CHAPTER I
SEALED LIPS
A SUDDEN chill swept over Don Hasbrouck as he reached forward to place his hand upon the bell. He hesitated. He looked upward to the black windows and strange turrets of the old stone house. The cold, driving rain pelted into his face. The night — or the dismal, sinister mansion itself — brought instinctive fear deep into the man on the steps.
Hasbrouck straightened his shoulders. He couldn’t tell, for the life of him, why he hesitated, or from whence came that eerie feeling.
He was at the end of a trail, ready to enter a place that he knew well. There was no one in the gloomy house who could harm him. Reason told him that. But instinct, some age-old secret dread, fought against reason.

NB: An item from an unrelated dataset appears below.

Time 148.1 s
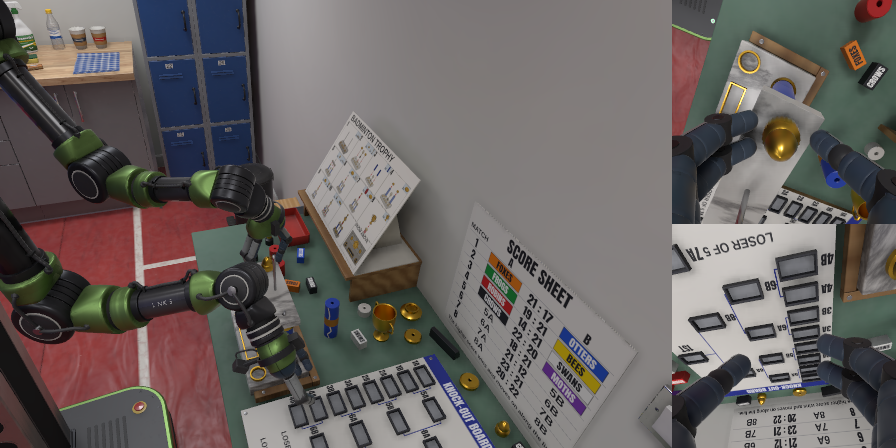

A shrill night wind whistled through the narrow uptown street, as if to shriek a warning. And, suddenly, Hasbrouck, in the midst of Manhattan, felt isolated and insecure.
Hasbrouck’s finger crept forward. Deliberately, he pressed the bell. The wind had died down. Now, from the depths of the house, he heard a single, muffled note, like that of a ghostly gong struck in somber silence.
The sound quickened Hasbrouck’s qualms. As he waited, he felt a sudden desire to turn and dash down the stone steps behind him. The darkness of the night seemed safer than the gloom that lay ahead.
He waited. The door creaked slowly open. With a quick effort, Hasbrouck stepped into the dimly lit vestibule.
Before him, a quiet, pale-faced young man — a servant, to judge from his black garb — moved noiselessly aside to let him enter.